He realized he needed to do something when the man who saved his life fell victim to Taliban persecution.

Former Marine Sergeant Moises Espinal of Long Beach, Mississippi, did two nine-month tours in Afghanistan in 2009 and 2011 and believed in the mission.

“Just about every school-age boy and girl were attending school which we hadn’t seen before,” said Espinal.

While fighting the Taliban, Sgt. Espinal and U.S. forces also attempted to build a new modern nation.

“It’s a beautiful country. One of the most beautiful countries I’ve seen,” said Espinal.

He had a budget that was used to build schools and improve water systems, but there was also bloodshed.

“On our second deployment we lost 17 marines and had 200 wounded,” Espinal said.

Espinal believes the death toll could have been much worse if it wasn’t for his interpreter, Anil Adnadi, nicknamed Lucky.

Espinal says Lucky helped him communicate and navigate in a strange and hostile land, often fighting right beside him and his fellow marines.

”Most of these guys have seen five to seven months of severe combat in some of the most kinetic levels of Afghanistan,” said Espinal.

In August 2021, though he was back home, Espinal felt he had to begin a new fight after absorbing the disappointment of the fall of Afghanistan and the Taliban push into the capital of Kabul.

“It was impossible for them to make it through the crowds and get through the gate,” said Espinal. He and a couple of American and British army veterans formed a group called ‘Allied Extract’ to help get hundreds of Afghan interpreters and Americans out of a country where they faced Taliban persecution.

“They will look through your phone to see if there were any English-speaking messages and at that point, you would either get beat or they would make you disappear,” said Espinal.

Espinal, a CPA in civilian life, organized a fundraising effort that paid for buses, hotels, and safe houses to shepherd dozens of former interpreters and stranded Americans out of Afghanistan.

The initial plan was to get them to the main airport, but after the fall of Kabul and the American withdrawal from the airport, the plan shifted to extricate them through the northern part of the country.

“We were able to get 140 people on buses and move them from Kabul over to Mazar Sharif,” Espinal said.

It was no easy task and Espinal says it required the payment of bribes nearly every step of the way.

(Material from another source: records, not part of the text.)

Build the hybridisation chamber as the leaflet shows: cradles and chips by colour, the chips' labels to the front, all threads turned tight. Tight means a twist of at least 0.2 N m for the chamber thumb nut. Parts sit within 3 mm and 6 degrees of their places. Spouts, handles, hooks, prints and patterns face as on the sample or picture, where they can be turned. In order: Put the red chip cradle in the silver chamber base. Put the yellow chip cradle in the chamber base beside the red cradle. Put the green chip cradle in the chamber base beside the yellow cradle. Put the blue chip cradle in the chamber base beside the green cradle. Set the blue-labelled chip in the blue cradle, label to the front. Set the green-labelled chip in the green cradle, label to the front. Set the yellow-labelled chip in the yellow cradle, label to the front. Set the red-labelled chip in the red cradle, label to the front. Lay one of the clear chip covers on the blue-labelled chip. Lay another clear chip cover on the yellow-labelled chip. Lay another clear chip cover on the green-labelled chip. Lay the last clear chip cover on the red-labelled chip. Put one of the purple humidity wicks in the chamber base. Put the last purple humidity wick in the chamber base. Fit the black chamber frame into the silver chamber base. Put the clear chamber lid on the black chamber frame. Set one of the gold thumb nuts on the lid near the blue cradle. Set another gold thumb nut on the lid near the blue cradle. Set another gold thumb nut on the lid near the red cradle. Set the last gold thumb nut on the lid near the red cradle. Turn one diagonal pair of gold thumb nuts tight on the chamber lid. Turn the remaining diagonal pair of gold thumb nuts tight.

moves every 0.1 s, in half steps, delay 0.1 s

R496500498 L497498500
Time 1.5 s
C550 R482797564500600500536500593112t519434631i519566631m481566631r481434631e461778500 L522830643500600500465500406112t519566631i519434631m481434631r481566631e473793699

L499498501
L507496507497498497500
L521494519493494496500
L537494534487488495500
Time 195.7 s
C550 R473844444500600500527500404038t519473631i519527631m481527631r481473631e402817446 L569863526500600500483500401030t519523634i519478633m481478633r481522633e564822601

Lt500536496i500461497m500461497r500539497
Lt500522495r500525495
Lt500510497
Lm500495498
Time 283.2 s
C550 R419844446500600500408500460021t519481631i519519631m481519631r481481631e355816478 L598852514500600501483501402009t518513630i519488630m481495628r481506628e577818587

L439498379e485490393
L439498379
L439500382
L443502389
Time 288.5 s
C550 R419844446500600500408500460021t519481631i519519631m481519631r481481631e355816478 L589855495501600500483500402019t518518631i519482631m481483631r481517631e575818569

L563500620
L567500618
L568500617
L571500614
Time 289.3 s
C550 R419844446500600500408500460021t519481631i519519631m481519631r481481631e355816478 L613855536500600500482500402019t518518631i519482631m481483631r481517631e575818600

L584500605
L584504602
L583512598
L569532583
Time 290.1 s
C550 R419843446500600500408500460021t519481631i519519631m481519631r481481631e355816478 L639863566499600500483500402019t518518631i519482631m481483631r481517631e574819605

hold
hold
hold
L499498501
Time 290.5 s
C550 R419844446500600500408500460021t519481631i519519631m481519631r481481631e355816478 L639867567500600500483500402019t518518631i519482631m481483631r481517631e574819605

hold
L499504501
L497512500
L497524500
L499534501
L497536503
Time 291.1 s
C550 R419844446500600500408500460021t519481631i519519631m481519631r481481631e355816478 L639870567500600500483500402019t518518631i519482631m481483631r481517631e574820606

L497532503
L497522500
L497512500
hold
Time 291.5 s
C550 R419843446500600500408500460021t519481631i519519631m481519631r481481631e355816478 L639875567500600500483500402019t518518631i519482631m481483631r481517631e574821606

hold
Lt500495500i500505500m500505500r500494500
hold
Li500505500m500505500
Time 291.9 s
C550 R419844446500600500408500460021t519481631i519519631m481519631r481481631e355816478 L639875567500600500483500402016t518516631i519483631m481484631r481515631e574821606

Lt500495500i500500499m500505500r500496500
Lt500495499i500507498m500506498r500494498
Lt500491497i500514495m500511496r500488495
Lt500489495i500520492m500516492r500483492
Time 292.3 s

“The first checkpoint was like $300 for two buses, the second was a little lower,” he said.

While the operation succeeded in getting dozens out, Espinal’s own interpreter ‘Lucky’ was left behind.

“I still had my personal interpreter there and we had to get the ball moving to get these people out,” he said.

Through a large international network, which included a team inside Afghanistan, ‘Allied Extract’ came up with a plan to get Lucky and his family out through Afghan’s northern province, but it was fraught with danger.

“For the longest time there was no movement,” he said.

But then, a bus managed to get to Lucky and pick him up along with his wife and brother.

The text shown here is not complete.